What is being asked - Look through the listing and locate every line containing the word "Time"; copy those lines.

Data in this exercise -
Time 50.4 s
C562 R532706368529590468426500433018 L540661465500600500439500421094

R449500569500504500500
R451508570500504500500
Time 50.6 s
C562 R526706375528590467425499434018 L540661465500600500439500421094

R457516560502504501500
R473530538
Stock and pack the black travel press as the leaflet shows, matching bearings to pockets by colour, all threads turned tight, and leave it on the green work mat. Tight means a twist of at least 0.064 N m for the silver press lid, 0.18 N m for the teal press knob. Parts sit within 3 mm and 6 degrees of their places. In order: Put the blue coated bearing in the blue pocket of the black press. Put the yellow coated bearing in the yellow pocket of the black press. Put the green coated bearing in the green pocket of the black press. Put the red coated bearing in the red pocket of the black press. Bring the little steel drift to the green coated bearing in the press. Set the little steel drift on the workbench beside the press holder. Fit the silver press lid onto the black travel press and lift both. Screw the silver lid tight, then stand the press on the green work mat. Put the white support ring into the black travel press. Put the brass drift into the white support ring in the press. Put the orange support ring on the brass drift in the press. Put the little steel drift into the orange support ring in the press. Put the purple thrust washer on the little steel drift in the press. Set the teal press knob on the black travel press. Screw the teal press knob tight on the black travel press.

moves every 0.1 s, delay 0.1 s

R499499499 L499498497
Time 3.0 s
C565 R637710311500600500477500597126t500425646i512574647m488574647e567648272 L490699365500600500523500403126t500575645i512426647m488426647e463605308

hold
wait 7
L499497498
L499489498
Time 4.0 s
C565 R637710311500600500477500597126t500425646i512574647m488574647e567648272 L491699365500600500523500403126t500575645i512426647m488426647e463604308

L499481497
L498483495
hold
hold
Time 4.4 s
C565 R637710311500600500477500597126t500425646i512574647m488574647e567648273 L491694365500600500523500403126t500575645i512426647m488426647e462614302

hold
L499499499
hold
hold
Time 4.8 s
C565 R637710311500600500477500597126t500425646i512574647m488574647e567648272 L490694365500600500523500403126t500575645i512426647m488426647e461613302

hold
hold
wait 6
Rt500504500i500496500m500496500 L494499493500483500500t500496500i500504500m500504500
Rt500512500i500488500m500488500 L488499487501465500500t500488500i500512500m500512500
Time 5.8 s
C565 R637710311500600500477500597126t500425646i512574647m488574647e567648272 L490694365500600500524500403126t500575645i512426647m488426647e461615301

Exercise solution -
Time 50.4 s
Time 50.6 s
Time 3.0 s
Time 4.0 s
Time 4.4 s
Time 4.8 s
Time 5.8 s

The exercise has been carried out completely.